検索
 HOME > ラグビー部

実戦復帰した山下

ラグビー部  夏合宿へ弾みをつける 下級生の活躍で東北自衛隊に勝利/練習試合

◆8・9 練習試合(八幡山グラウンド)
▼○明治52{19―3、33―7}10東北自衛隊船岡
 夏合宿を3日後に控える中、急きょ東北自衛隊船岡との練習試合が行われた。先週に引き続きケガから復帰した選手と下級生を多く起用したこの試合。前半は復帰した選手をメインに起用するもパスミスやノックオンなどのミスが目立った。後半は下級生たちが中心となり力を発揮。最終的に52ー10と大差をつけて勝利した。夏合宿に向けて勢いづける結果となった。
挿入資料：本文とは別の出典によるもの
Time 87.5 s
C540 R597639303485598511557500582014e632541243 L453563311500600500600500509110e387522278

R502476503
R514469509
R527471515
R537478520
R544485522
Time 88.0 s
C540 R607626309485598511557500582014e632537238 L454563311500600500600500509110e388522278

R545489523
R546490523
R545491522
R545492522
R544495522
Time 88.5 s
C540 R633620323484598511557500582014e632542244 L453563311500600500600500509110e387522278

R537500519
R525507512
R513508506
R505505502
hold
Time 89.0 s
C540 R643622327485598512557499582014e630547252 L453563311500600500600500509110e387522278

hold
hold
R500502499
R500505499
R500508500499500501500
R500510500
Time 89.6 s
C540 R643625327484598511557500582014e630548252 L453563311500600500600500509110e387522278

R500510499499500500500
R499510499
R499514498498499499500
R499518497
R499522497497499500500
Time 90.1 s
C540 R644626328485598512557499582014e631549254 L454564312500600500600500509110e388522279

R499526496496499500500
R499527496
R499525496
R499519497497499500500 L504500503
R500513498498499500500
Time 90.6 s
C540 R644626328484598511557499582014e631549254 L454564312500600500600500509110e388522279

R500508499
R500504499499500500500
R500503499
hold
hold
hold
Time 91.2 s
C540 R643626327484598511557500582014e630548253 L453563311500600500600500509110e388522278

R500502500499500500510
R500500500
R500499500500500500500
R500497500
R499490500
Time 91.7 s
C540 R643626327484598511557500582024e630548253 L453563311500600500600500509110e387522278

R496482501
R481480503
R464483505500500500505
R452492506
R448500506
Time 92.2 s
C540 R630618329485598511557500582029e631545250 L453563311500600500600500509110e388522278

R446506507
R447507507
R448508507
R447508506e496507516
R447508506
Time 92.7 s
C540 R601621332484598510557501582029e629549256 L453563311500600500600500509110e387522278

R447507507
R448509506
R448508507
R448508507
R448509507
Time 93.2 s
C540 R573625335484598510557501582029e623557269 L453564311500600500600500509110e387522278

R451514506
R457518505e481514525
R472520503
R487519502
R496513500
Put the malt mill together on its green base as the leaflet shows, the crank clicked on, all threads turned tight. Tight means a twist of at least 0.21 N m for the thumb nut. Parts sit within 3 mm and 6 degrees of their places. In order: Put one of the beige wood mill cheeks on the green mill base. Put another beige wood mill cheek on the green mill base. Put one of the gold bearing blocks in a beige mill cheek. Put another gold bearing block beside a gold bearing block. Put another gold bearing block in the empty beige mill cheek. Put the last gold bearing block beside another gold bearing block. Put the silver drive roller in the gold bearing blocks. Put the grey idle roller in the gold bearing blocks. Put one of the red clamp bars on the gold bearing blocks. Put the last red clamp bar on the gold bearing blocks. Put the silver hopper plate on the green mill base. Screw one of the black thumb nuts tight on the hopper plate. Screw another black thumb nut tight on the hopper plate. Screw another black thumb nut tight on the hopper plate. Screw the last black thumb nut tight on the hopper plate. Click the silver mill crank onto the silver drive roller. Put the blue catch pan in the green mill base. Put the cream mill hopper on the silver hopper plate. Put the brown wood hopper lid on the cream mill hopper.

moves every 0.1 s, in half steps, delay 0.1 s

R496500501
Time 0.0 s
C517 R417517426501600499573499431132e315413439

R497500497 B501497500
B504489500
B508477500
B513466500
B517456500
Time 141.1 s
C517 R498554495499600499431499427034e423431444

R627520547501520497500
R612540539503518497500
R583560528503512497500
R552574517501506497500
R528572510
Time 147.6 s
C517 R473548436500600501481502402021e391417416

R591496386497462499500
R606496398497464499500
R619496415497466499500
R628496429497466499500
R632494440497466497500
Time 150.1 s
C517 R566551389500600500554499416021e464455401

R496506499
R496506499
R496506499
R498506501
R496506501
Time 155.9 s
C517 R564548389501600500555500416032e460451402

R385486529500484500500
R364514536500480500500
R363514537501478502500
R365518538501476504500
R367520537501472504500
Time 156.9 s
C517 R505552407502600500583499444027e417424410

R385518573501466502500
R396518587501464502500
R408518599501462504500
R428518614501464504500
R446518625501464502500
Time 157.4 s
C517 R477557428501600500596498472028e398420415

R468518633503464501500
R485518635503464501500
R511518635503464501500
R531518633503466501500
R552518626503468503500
 簡単なミスが目立ったものの試合の流れは離さなかった。前半10分、相手のユニットでのアタックをこらえられず左LO圓井文也(商4=常翔学園)が痛恨のペナルティー。自陣22メートルライン手前からのペナルティーキックを決められ0―3としてしまう。しかし直後の12分「WTBにうまく回すことができた」とFB村井佑太朗(政経4=秋田工)がセンターラインから相手ディフェンスをかわしつつゲイン。22メートルライン手前でパスを受けた左WTB壁巣雅弥(政経3=明大中野)がそのまま左サイドを駆け抜けてトライ。7―3と逆転した。「ゲーム感覚は戻っていないと感じた」(No.8山下誉人・政経4=京都成章)と実践復帰した選手がうまく連携が取れなかっただけでなく、ハンドリングエラーも見られた。それでも相手にトライは許さず19―3で前半を折り返した。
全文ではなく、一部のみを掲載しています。